IsUserCryptAvailable Client Init Total
80 279 359
80 279 359
98 243 341

.NET 7 AOT Only Client Initialization

Client Init

180 181 219

.NET 7 AOT Calling UserCrypto.IsUserCryptAvailable and then Client Initialization

IsUserCryptAvailable Client Init Total
160 20 180
158 22 180
159 20 179

It is possible to see that if the UserCrypto.IsUserCryptAvailable was a no-op it would exactly remove a chunk from the whole time dedicated to the initialization, otherwise the total time would not the same as the client init wihout "prewarming" the crypto. In case of .NET 6 it could save about 25% of the whole time, while on .NET 7 it is about 88%, so the large majority.

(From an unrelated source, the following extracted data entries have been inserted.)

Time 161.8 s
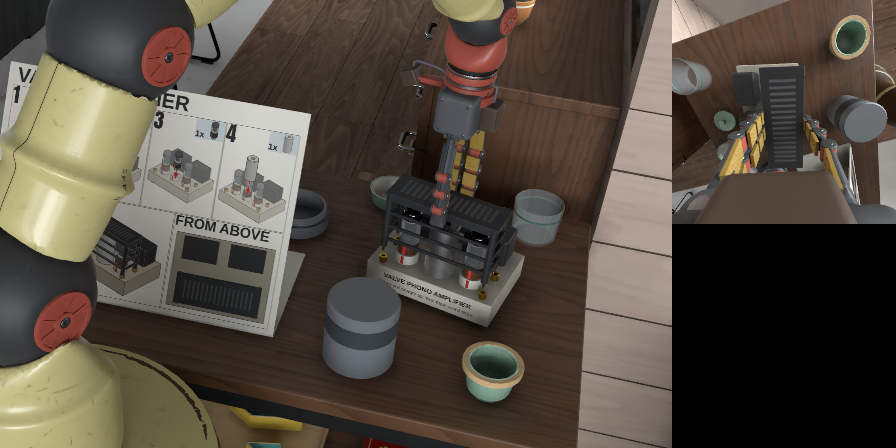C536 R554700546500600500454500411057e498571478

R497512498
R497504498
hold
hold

Here the whole code I used for reference:

public static string FunctionHandler(string input, ILambdaContext context)
{
    AWSConfigs.LoggingConfig.LogTo = LoggingOptions.Console;
    Stopwatch timer = new();
    timer.Start();

    if (Environment.GetEnvironmentVariable("USERCRYPTO_WARMUP") != null)
    {
        var value = UserCrypto.IsUserCryptAvailable;
        Console.WriteLine($"IsUserCryptAvailable took {timer.ElapsedMilliseconds} to get {value}");
        timer.Restart();
    }

    var client = new AmazonLambdaClient();

    Console.WriteLine($"AmazonLambdaClient took {timer.ElapsedMilliseconds} to get {client}");

    return input.ToUpper();
}
dscpinheiro commented 5 months ago

We just released an update (included in Core 3.7.303.23) where the SDK won't attempt to load Crypt32.dll when not running on Windows.

It does require targeting .NET 8 (or greater), but should help with the latency you were seeing.

github-actions[bot] commented 5 months ago

Comments on closed issues are hard for our team to see. If you need more assistance, please either tag a team member or open a new issue that references this one. If you wish to keep having a conversation with other community members under this issue feel free to do so.